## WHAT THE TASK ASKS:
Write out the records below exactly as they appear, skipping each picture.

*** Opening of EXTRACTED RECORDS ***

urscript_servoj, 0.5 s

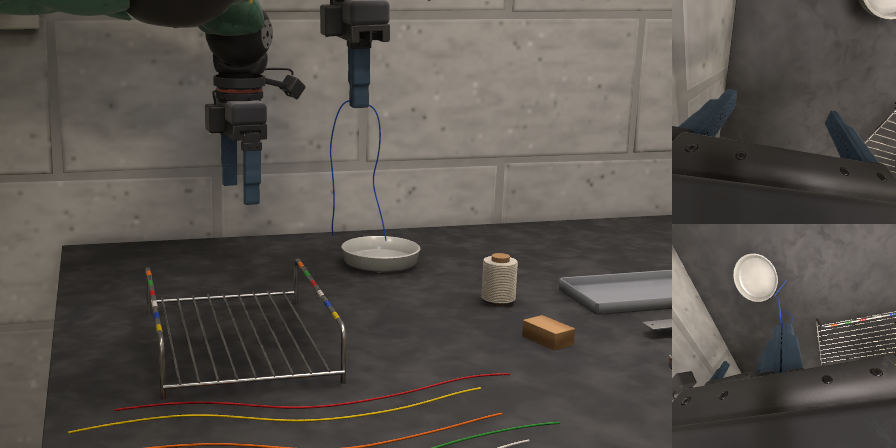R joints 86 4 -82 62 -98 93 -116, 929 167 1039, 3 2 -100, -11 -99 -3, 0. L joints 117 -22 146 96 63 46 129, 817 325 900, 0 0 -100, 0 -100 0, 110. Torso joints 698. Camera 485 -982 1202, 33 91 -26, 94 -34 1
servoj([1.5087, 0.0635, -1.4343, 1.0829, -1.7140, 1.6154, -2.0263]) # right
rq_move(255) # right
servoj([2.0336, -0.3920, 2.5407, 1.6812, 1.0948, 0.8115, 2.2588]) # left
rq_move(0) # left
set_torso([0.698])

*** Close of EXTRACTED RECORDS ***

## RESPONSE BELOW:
urscript_servoj, 0.5 s

R joints 86 4 -82 62 -98 93 -116, 929 167 1039, 3 2 -100, -11 -99 -3, 0. L joints 117 -22 146 96 63 46 129, 817 325 900, 0 0 -100, 0 -100 0, 110. Torso joints 698. Camera 485 -982 1202, 33 91 -26, 94 -34 1
servoj([1.5087, 0.0635, -1.4343, 1.0829, -1.7140, 1.6154, -2.0263]) # right
rq_move(255) # right
servoj([2.0336, -0.3920, 2.5407, 1.6812, 1.0948, 0.8115, 2.2588]) # left
rq_move(0) # left
set_torso([0.698])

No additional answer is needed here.